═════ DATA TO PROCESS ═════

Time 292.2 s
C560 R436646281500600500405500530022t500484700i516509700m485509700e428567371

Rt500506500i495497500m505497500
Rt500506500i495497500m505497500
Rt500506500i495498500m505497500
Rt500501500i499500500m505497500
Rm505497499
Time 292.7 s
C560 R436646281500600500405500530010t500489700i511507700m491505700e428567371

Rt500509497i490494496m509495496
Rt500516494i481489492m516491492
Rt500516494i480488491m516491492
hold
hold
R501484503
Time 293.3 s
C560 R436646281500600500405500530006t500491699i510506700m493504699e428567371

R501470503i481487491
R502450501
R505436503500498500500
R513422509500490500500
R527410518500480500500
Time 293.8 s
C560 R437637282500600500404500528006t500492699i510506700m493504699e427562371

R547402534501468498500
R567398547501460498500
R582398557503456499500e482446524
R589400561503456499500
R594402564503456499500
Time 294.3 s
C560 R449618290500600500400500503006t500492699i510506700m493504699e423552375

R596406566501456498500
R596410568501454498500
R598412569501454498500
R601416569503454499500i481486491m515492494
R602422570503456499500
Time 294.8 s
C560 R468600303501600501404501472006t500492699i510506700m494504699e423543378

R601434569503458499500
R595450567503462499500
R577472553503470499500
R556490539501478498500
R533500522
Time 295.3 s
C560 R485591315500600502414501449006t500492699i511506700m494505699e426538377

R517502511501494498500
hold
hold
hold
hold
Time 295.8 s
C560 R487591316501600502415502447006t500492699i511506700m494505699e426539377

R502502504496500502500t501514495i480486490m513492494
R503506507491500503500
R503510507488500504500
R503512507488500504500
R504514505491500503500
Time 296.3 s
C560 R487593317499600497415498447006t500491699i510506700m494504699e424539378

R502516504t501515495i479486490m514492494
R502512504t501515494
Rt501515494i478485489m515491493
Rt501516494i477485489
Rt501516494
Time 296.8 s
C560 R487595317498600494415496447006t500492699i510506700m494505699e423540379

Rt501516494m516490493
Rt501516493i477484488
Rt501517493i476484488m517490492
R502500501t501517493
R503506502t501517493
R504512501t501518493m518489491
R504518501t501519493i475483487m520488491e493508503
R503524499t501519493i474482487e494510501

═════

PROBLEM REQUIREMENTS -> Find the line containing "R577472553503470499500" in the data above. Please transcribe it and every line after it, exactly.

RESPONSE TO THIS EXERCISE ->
R577472553503470499500
R556490539501478498500
R533500522
Time 295.3 s
C560 R485591315500600502414501449006t500492699i511506700m494505699e426538377

R517502511501494498500
hold
hold
hold
hold
Time 295.8 s
C560 R487591316501600502415502447006t500492699i511506700m494505699e426539377

R502502504496500502500t501514495i480486490m513492494
R503506507491500503500
R503510507488500504500
R503512507488500504500
R504514505491500503500
Time 296.3 s
C560 R487593317499600497415498447006t500491699i510506700m494504699e424539378

R502516504t501515495i479486490m514492494
R502512504t501515494
Rt501515494i478485489m515491493
Rt501516494i477485489
Rt501516494
Time 296.8 s
C560 R487595317498600494415496447006t500492699i510506700m494505699e423540379

Rt501516494m516490493
Rt501516493i477484488
Rt501517493i476484488m517490492
R502500501t501517493
R503506502t501517493
R504512501t501518493m518489491
R504518501t501519493i475483487m520488491e493508503
R503524499t501519493i474482487e494510501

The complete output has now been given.